Prevention of sebaceous cyst

As mentioned earlier, sebaceous cysts are usually harmless. However, if they are bothering you, you may get them removed by a doctor.

Sebaceous cysts can be irritating to the touch, simply because they aren't supposed to be there, prompting you to pick at them with your fingernails, which can lead to infections later on.

Instead, frequently cleaning any cysts with mild, antimicrobial soaps or applying warm compresses can help soothe any pain that it may be causing upon infection.

It is also not advised to cover up the cysts with makeup or other kinds of cosmetics.
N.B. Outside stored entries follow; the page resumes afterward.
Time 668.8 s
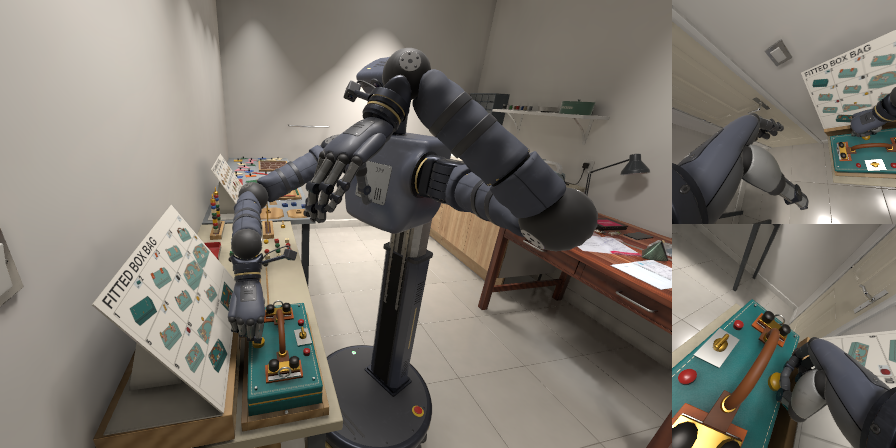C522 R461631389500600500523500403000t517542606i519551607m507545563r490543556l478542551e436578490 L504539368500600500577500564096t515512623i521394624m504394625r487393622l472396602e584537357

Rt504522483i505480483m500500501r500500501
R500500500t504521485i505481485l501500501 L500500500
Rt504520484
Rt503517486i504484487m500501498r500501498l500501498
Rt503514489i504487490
Infected cysts should also be cleaned with warm water and dabbed dry to keep the area clean.

On rare occasions when sebaceous cysts do become infected, it is wise to visit a doctor and get them checked.

Diagnosis of sebaceous cyst

A simple, routine physical examination from a general physician can help you identify the lump under the surface of your skin as a sebaceous cyst, especially after you let the doctor know about the symptoms and history of the cyst. If there has been anything unusual you may have noticed about it, the doctor may prescribe further tests to rule out cancer

Read more: Skin cancer

Imaging tests are also needed if you are getting the cysts surgically removed. Imaging tests include CT scans to spot anything unusual about them, and ultrasounds to identify the contents of the cysts. A biopsy by taking a small tissue from the cyst can also be performed to check for cancer.

Sebaceous cysts also tend to appear on certain parts of the body, so if there are cysts appearing on places that are unusual for this type of cyst, you should visit a doctor.

Sebaceous cyst treatment

Most sebaceous cysts are harmless, which means that people can live with them. Although there is a growing trend of people wanting to have them removed, purely for cosmetic reasons.

Unless the cyst has been causing any trouble, it isn't necessary to have it removed.

A large cyst that has become inflamed or tender to the touch can be drained by a medical practitioner.

Some of the larger cysts that appear on the scalp also cause pain, lead to hair loss, or even irritate the skin while wearing any type of clothing. A doctor can remedy this by simply removing the cyst.

A doctor will be able to provide the correct diagnosis of a sebaceous cyst, by first ruling out other harmful causes and then working on the best treatment plan for you. If there is any infection, the doctor may advise against performing a surgery and work on treating the infection first.

Sebaceous cysts can return if they have been drained earlier, so having them surgically removed is the route most people tend to take. A minor surgical process involves administering local anesthesia to the affected part and having removing the cyst. A soothing antiseptic ointment is usually recommended to be applied to the part after the surgery.

Sebaceous cyst risks and complications

Most cysts that break out under the surface of the skin are harmless, although if they appear on a visible part of the body, they can draw unwanted attention.

All sebaceous cysts must be observed for signs of infections.

Cysts are not known to be attached to any part of the body—the skin often moves around over them even on touch. If the cyst doesn't move around, it should be a reason to visit a doctor and have it checked out.

Infected cysts can cause significant discomfort and must be addressed immediately.

Sebaceous cysts tend to return even after you get them drained. Additionally, if a part of a sebaceous cyst is missed or not removed during surgery, the cyst can make an aappearance again.